The entire first side is occupied by the second part of the Cygnus X-1 suite, continued from the band's previous album. "Hemispheres" (4/5) is quite possibly the most ambitious song the band had created to that point; an eighteen-minute, five part epic with themes rooted in Greek mythology, science fiction, the supernatural, and human nature. A more musically pleasing song piece than the first part of the suite, we learn what happens to the protagonist and how he, with the guidance of Greek gods Apollo and Dionysus, saves Earth. The concept of introversion and extroversion also emerges, with the former representing the left hemisphere of the brain and the latter the right. A fine sounding song, my gripe with it is its musical redundancy through the first three parts - it sounds the same and goes on for quite a while. The fourth part brings us back to the action, as the first three provide background on the new characters and the situation back on Earth (keep in mind the protagonist is in deep space). The underrated masterpiece of this album lies on the fifth (and final) part of this track - an acoustic, light piece titled "The Sphere (A Kind of Dream)" that is essentially a plea to peace and harmony in the world. All in all this is one of the better Rush songs, but is hampered by a convoluted story that is hard to digest for new and/or less intellectual listeners. The band itself has also admitted that the room for creativity at this point had been zapped, as the band felt pressured to make a solid sequel to the first part.

Three more songs occupy the second side. The first two are shorter pieces in relation to the two giants on the album - "Circumstances" (4/5), a track about Peart's life away from his Canadian hometown in England and his journey to find himself (similar to their 1975 hit "Fly by Night"). A comfortable song, it is not an astounding masterpiece, but rather a fine track that cannot be summed up as filler content. The other short track is "The Trees" (5/5), considered by some Rush fans as one of their best songs. Based upon a children's story that is an allegory to class warfare, it pits two species of trees as they fight over sunlight, with the smaller trees crying "oppression" in the words of the proletariat to the bourgeoisie. An odd choice for a theme, especially as the band was considered to be heavily libertarian (as evidenced by the songs "Anthem", "2112", and so forth), but Peart denies having any ideological consensus with the story's message. Also notable on this song is the calming acoustic intro by guitarist Alex Lifeson - which would later be expanded into its own song titled "Broon's Bane". Overall, a brilliant song and one of their best as well. Finally, the album is ended by a very ambitious instrumental track titled "La Villa Strangiato (An Exercise in Self-Indulgence)" (5/5) which would test the musical virtuosity of all three band members. With twelve parts in total inspired by a dream of Lifeson's, it is truly a masterpiece of the genre, with ruthless drumming by Peart, establishing himself as one of rock's best, and intricate bass and guitar work by both Lee and Lifeson. This song alone took more time to record than the band's whole 1975 "Fly by Night" album, and is a fan favorite, despite being pretty much retired due to the band's lack of stamina as they grow older.

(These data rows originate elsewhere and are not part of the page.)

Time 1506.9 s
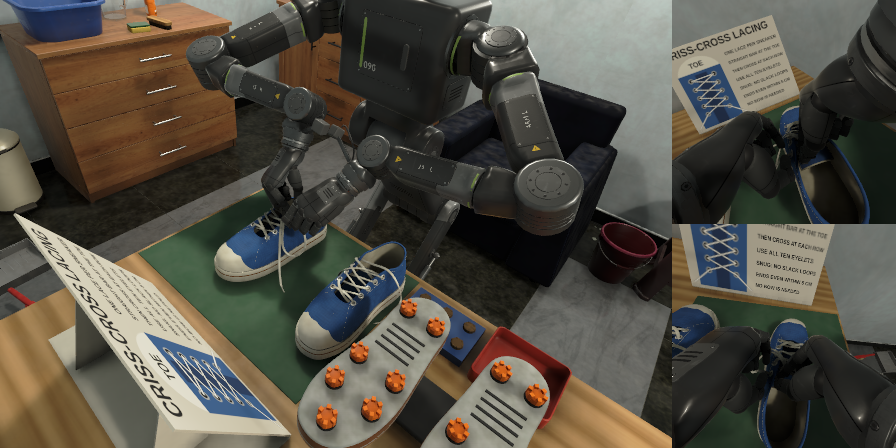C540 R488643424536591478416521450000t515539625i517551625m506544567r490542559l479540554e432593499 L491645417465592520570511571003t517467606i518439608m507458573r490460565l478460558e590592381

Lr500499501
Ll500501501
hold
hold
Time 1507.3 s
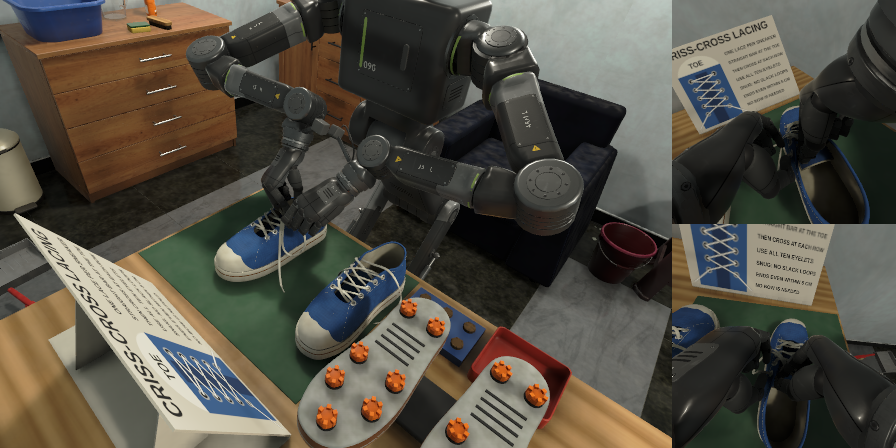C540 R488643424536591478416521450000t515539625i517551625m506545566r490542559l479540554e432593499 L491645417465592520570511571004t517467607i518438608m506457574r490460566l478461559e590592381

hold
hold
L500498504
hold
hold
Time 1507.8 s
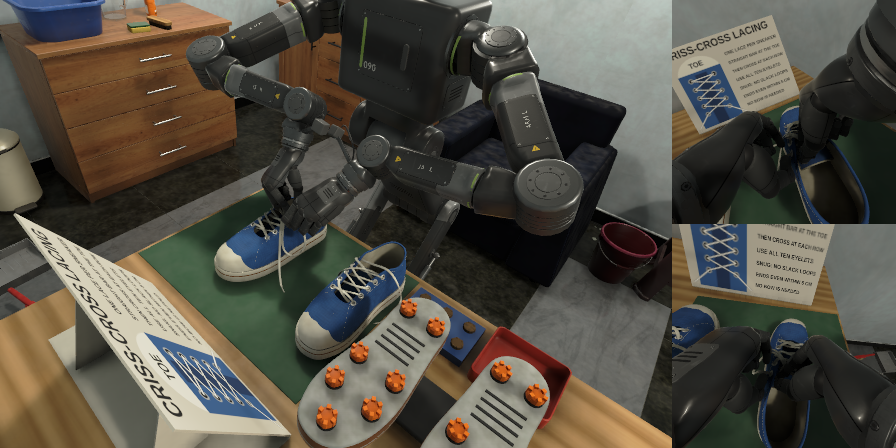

"Hemispheres" would be the last strictly prog rock album the band would make. Its intricacy and pretentious nature ultimately drove the band in a more commercial direction - one which would eventually yield them mainstream success with a more new wave sound. This song would also feature their last song to date above twelve minutes, and the last to feature the glockenspiel, wind chimes, and gong that Peart used so well for ambience on this album, as well as "A Farewell to Kings." It's my personal favorite Rush album due to its well-structured, unique songs, and it deserves great honor. I enjoyed this album so much I eventually purchased a limited release Canadian red vinyl of the album - which sits at the pinnacle of my LP collection to this day. It isn't perfect, but it is pretty well near there, and deserves a "rare" five-star rating. A great album for prog fanatics and those who want to get into the world of prog from heavier rock and metal.